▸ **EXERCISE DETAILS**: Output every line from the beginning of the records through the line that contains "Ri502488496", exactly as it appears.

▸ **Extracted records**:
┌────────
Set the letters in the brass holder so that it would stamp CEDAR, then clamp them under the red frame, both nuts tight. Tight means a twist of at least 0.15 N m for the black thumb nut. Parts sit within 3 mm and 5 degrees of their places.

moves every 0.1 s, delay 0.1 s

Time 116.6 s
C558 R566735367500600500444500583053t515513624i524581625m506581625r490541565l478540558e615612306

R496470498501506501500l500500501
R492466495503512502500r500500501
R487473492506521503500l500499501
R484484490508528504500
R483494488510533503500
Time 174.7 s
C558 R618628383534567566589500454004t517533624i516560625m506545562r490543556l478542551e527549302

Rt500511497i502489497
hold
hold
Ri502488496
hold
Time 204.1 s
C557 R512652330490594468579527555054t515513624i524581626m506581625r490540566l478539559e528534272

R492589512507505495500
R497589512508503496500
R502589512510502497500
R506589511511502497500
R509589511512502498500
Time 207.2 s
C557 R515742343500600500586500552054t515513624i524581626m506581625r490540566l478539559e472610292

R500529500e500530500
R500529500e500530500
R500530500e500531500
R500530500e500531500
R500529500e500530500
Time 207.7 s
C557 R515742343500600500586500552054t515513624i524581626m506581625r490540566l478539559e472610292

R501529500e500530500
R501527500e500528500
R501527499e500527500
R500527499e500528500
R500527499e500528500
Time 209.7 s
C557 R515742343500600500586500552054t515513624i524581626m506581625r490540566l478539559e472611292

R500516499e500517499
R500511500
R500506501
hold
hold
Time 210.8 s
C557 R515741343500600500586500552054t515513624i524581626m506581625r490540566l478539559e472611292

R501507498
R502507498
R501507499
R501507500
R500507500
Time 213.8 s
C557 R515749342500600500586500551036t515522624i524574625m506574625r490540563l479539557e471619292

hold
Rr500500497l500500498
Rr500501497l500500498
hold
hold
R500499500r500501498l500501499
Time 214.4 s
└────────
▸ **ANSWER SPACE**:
Set the letters in the brass holder so that it would stamp CEDAR, then clamp them under the red frame, both nuts tight. Tight means a twist of at least 0.15 N m for the black thumb nut. Parts sit within 3 mm and 5 degrees of their places.

moves every 0.1 s, delay 0.1 s

Time 116.6 s
C558 R566735367500600500444500583053t515513624i524581625m506581625r490541565l478540558e615612306

R496470498501506501500l500500501
R492466495503512502500r500500501
R487473492506521503500l500499501
R484484490508528504500
R483494488510533503500
Time 174.7 s
C558 R618628383534567566589500454004t517533624i516560625m506545562r490543556l478542551e527549302

Rt500511497i502489497
hold
hold
Ri502488496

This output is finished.